The skills line is populated by reading selected_skills from the DB after task completion. Controlled by log_channel_show_skills (default: true) in the [scheduler] config section.

Data flow gotchas

Column visibility in get_task()

The get_task() function uses an explicit column list in its SELECT, not SELECT *. When adding new columns to the tasks table, you must update three places:

  1. The ALTER TABLE migration in _run_migrations()
  2. The _row_to_task() mapping (with in row.keys() fallback)
  3. The SELECT column list in get_task() — easy to forget, and _row_to_task silently falls back to None

Skills are saved before execution, read after

save_task_selected_skills() runs early in execute_task(), before the Claude subprocess launches. The log channel finalize reads them back from the DB after the task completes. Any code path that clears or overwrites the row between those points would lose the skills data.

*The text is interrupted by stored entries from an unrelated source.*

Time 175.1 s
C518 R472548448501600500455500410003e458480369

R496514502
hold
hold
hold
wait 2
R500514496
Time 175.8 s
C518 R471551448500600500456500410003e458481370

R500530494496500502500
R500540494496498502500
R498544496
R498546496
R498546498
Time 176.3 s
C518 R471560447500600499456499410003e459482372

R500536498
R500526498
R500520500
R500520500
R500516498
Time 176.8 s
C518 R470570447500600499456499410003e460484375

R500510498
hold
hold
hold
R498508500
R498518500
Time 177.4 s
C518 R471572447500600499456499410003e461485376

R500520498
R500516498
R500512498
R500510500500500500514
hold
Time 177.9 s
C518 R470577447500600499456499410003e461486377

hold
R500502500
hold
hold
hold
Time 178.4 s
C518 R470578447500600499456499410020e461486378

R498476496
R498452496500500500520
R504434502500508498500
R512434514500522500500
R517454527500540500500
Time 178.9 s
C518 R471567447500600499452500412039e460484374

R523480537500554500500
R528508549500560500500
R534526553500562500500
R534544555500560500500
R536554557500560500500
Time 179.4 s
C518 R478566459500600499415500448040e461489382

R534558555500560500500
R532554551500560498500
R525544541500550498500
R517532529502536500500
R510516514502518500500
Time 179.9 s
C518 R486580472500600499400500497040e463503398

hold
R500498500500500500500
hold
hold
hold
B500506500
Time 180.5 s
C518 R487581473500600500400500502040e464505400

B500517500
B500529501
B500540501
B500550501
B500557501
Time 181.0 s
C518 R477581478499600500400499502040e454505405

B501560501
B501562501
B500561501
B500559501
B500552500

DB connections are short-lived

The scheduler opens and closes DB connections for each phase (claim, execute, result processing, finalize). This is intentional — long-held connections would block other workers via SQLite's write lock. Each with db.get_db() block is a separate transaction.

Command tasks skip the executor

Shell command tasks (task.command is set) bypass execute_task() entirely. They have no skill selection, no prompt, no streaming. Their log channel entries will never show skills.